Até o momento, ele foi aconselhado por economistas de linha mais conservadora como Austan Goolsbee, da Universidade de Chicago, ou Robert Rubin, especialistas que fazem parte dos mesmos círculos que ocasionaram a crise financeira… Eles podem ajudar a encontrar remédios pontuais, mas não acredito em mudanças fundamentais. Se Obama for eleito, os Estados Unidos conhecerão formidáveis evoluções: será um bom antídoto ao racismo, o fim do “teto de vidro” para os jovens negros. O presidente representará o verdadeiro rosto multicultural dos Estados Unidos, cuja população já não é mais metade branca em Estados como a Califórnia ou a Flórida. Mas não se deve esperar uma revolução do capitalismo. Há tantas esperanças em relação a Obama que, me arrisco a dizer, as pessoas forçosamente se decepcionarão. Nos países árabes, é elevado ao pináculo: vimos, no entanto, que deu mostras de muita amabilidade para com os lobbies israelenses, tudo para convencer que ele não é muçulmano.

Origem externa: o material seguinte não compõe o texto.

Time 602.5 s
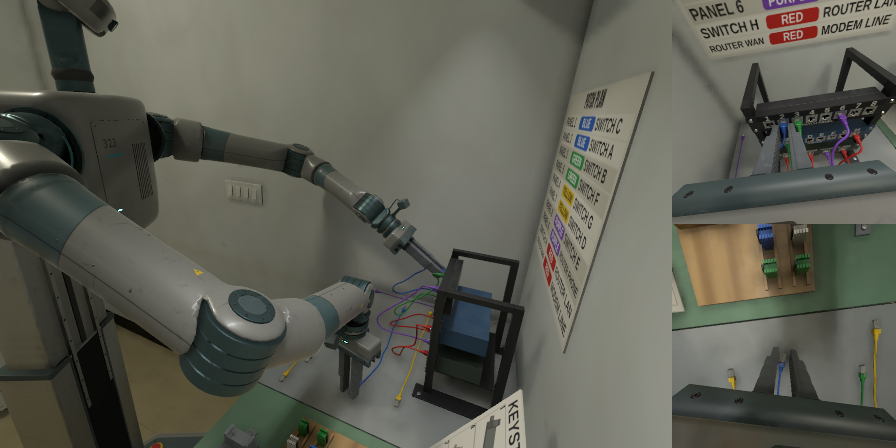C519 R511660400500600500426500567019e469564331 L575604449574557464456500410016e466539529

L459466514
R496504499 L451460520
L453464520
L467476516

Em certo sentido, pelo fato de ser negro, Obama deverá provar mais do que qualquer outro, que ele é um bom americano tranquilizador…

(http://www.EcoDebate.com.br, 15/11/2008) publicado pelo IHU On-line, 14/11/2008 [IHU On-line é publicado pelo Instituto Humanitas Unisinos – IHU, da Universidade do Vale do Rio dos Sinos – Unisinos, em São Leopoldo, RS.]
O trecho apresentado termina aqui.